Quand Bela retrouve Peixe et les autres enfants, elle ne sauve pas seulement des enfants perdus. Elle tente de reconstruire la confiance. Pour Peixe, accepter de revenir ne signifie pas seulement entrer dans une maison ; cela signifie admettre qu'un autre adulte peut peut-être prendre soin sans remplacer Juli. C'est un drame plus silencieux qu'une grande révélation de paternité, mais peut-être plus proche des familles qui se réorganisent après une perte.

Des acteurs noirs au centre du récit

Por Você attire aussi l'attention par la place accordée à des acteurs noirs dans des rôles centraux d'affection, de désir, de conflit et d'autorité. Sheron Menezzes, Lucy Ramos, Amaury Lorenzo et d'autres membres de la distribution font partie d'une intrigue qui ne limite pas les personnages noirs à des fonctions latérales.

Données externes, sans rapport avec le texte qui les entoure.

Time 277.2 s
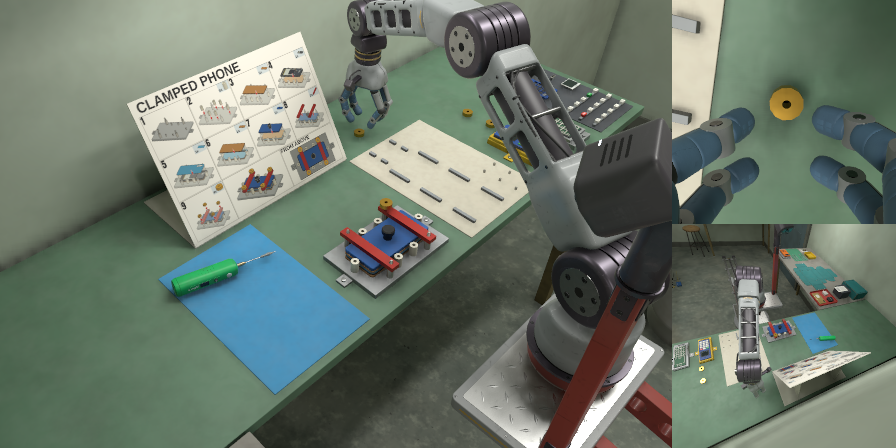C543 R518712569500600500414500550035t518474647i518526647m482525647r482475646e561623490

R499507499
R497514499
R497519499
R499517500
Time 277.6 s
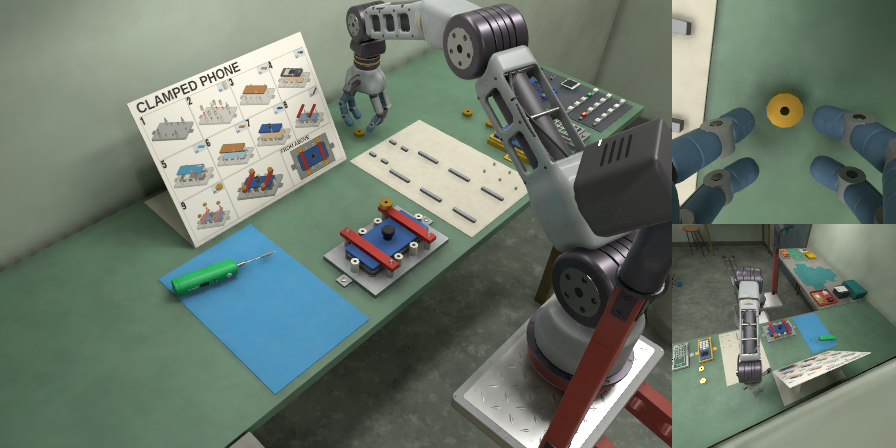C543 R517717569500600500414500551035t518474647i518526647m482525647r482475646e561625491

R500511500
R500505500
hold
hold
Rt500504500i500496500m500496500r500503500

Cela a un poids culturel, car le feuilleton télévisé reste l'une des plus puissantes machines de reconnaissance publique au Brésil.

Dans un entretien récent, Amaury Lorenzo a souligné la dimension représentative de son personnage Lucas, notamment par la présence des dreadlocks et par le lien entre trajectoire personnelle, enseignement et construction du rôle. Ses propos aident à comprendre que les choix d'image, de corps et de profession dans un feuilleton ne sont pas neutres. Ils communiquent une appartenance, un répertoire et une dispute pour des places symboliques.

Dans l'arc de Peixe, cette dimension apparaît aussi. L'adolescent n'est pas seulement un problème à résoudre par des adultes éloignés de son monde. Il appartient à un réseau de personnages noirs qui aiment, se trompent, prennent soin, s'opposent et souffrent. La centralité compte parce qu'elle change le miroir. L'histoire de deuil et de garde n'est pas traitée comme une exception exotique, mais comme un drame familial ayant droit à la complexité.

Le feuilleton sait encore parler de protection

Un feuilleton quotidien fonctionne par répétition. Le public retrouve les personnages plusieurs fois par semaine, suit de petits changements, juge les attitudes et révise ses positions. Ce rythme est précieux pour des thèmes comme la garde, l'accueil et l'adolescence vulnérable, parce qu'ils ne se résolvent pas en une scène choc.

Peixe peut accepter de revenir chez Bela et rester méfiant. Bela peut obtenir la garde provisoire sans savoir encore comment exercer ce rôle. Les frères et sœurs peuvent être physiquement protégés et émotionnellement instables. La force du feuilleton réside précisément dans cette durée : la réparation peut être un processus, pas un miracle.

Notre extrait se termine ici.